パンプキンは急ぎ布を顔全体に被せマスクをするようにして、顔を隠した。
ーー流石にその頭のサイズは、ごまかせないよ?
キャラバンから一人の女性が近づいてきた。
「やあ、私はアルカ。このキャラバン『カーミ』の族長よ。貴方達、見ない顔だね? ドグラは初めて良かったらウチの商品見ていかない?」
愛想よくセールストークをしに来たキャラバンの族長アルカにコウヤ達はダンジルに向かっていると話したのだ。

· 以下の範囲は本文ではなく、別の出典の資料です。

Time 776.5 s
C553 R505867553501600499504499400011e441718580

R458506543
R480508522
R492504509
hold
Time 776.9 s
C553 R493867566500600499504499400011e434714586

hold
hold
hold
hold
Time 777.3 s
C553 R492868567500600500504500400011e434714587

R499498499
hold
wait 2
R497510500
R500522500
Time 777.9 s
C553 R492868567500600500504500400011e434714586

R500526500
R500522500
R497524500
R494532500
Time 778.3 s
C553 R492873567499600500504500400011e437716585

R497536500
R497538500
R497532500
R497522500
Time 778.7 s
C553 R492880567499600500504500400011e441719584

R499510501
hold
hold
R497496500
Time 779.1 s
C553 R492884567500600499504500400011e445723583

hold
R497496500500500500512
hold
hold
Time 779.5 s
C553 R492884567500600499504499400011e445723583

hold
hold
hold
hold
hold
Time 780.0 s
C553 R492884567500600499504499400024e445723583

「ダンジルに行くの、いい町だよね。私達はダンジルの帰りなんだ。でも、最近は物騒だから行くなら早い方がいいわよ。何日か前から死人が出るんだってさ」
「アルカ族長! そろそろ移動しましょう!」
「今いくわ! それじゃあ、またね。いい旅を“エレ”の加護がありますように。」
そう言うとアルカのキャラバンは反対側に去っていったのだ。少し胸騒ぎがした。デーニの事を思い出すと少し憂鬱になる。
急ぎオアシスからダンジルに移動する事にした。
アルカの一言「死人が出る」その一言が少し気掛かりだった。もし本当に数日の間に死人が出る様になったのなら間違いなく犯人もいるはずなのだ。

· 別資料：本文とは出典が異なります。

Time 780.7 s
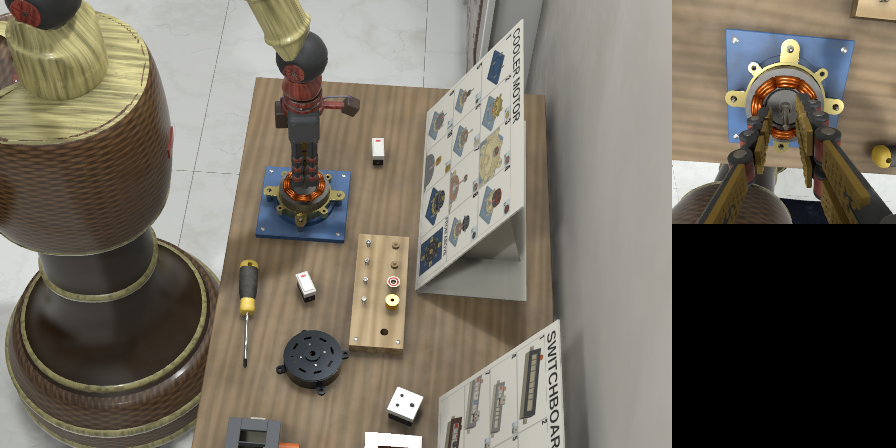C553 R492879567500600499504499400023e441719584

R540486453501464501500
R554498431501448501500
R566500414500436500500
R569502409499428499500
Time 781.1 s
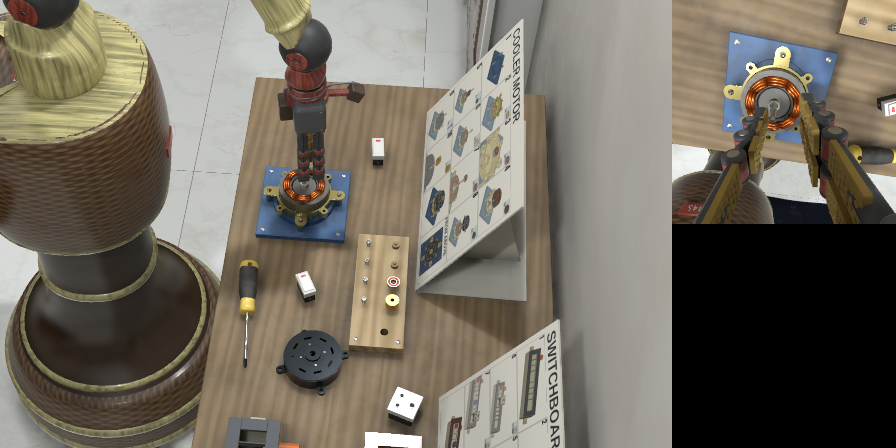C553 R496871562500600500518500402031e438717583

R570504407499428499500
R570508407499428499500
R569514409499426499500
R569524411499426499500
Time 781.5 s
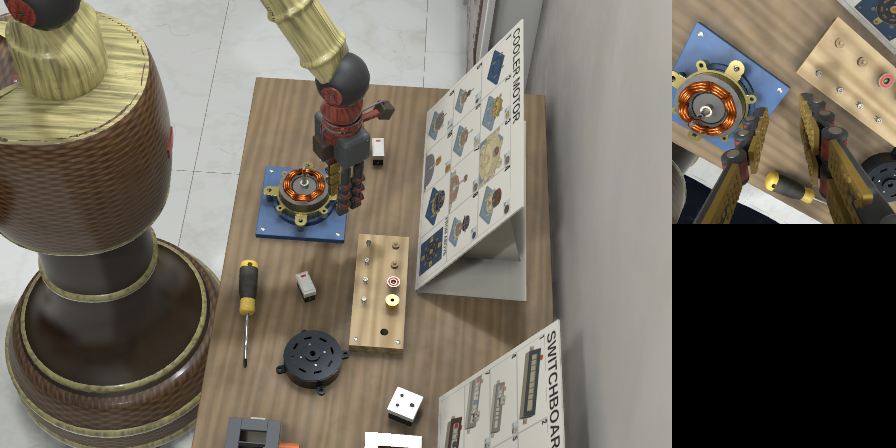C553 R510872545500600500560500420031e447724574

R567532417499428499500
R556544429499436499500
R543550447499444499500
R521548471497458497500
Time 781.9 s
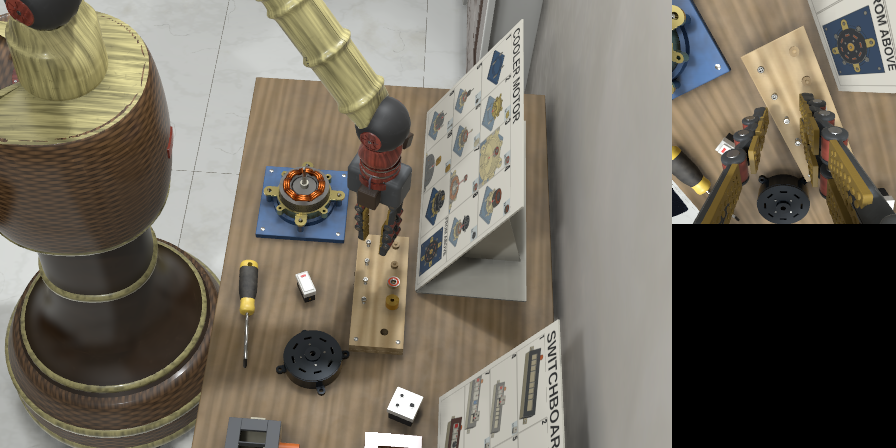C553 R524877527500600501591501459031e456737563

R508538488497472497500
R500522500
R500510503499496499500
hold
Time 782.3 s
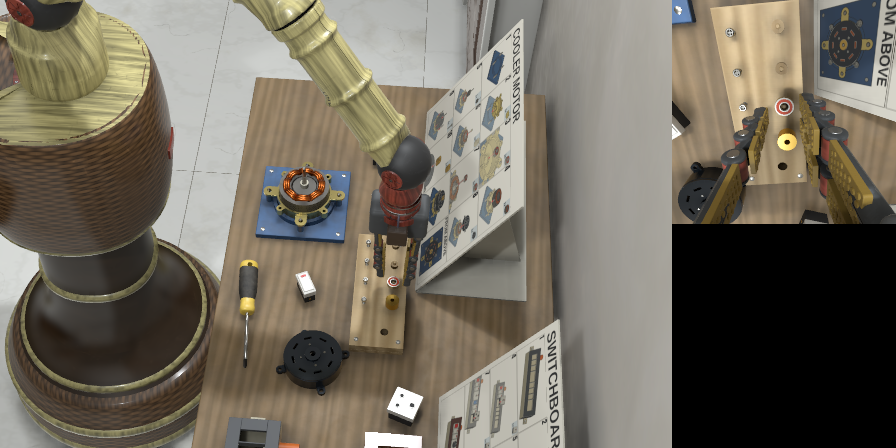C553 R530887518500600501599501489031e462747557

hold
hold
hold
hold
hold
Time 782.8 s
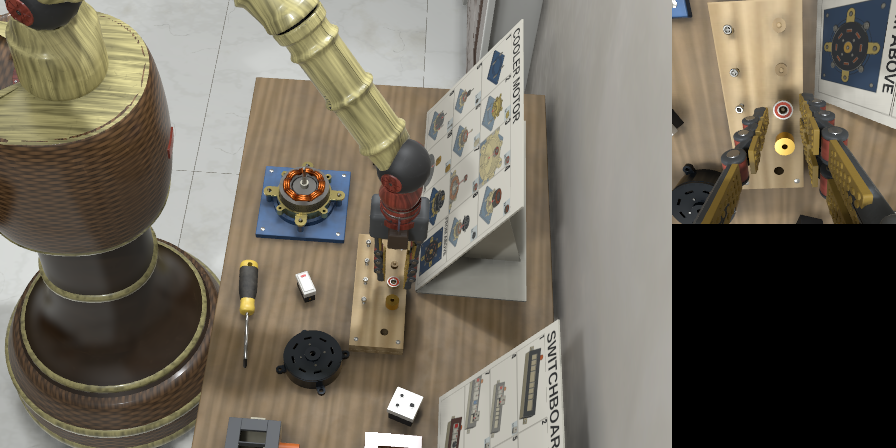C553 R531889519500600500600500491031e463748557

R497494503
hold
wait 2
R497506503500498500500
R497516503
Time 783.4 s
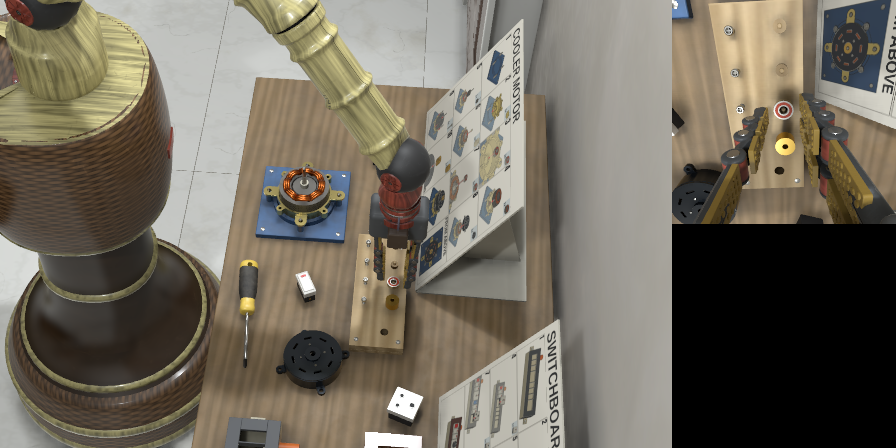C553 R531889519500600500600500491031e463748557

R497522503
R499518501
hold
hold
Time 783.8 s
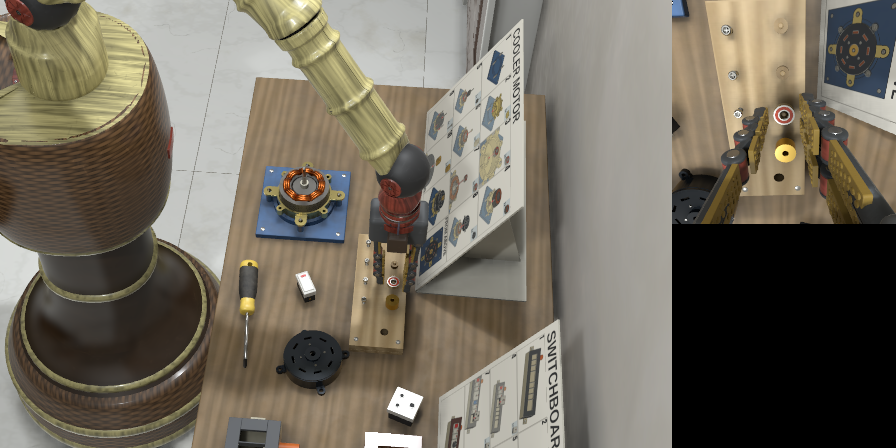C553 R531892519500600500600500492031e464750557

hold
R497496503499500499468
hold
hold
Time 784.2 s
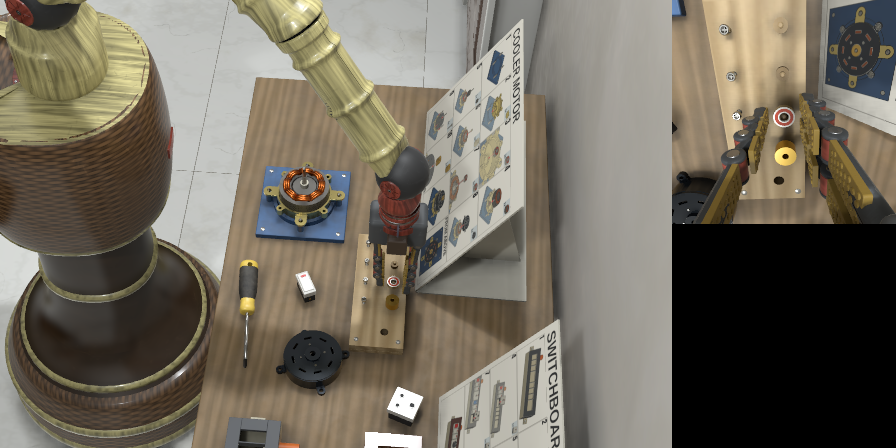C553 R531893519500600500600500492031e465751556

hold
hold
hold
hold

ドールマスターの殆どは10日程かけてその土地にアンデットを馴染ませるからだ。コウヤは、クラッカの為に犯人を捕まえる事を考えていた。
「さあ、この先がダンジルですよ!」
パンプキンの言葉に僕達は砂山を一気に駆け上がった。
砂漠の先に広がる花と草原の丘。綺麗に咲き乱れる花は、砂漠の砂が全てを包み込むその世界を鮮やかに彩っていた。
砂漠の先に広がる花と草木に彩られた町ダンジル。
コウヤ達は無事に麦を買えるのだろうか!そして、コウヤは里帰りしているのに寄り道ばかりだが?大丈夫なのだろうか?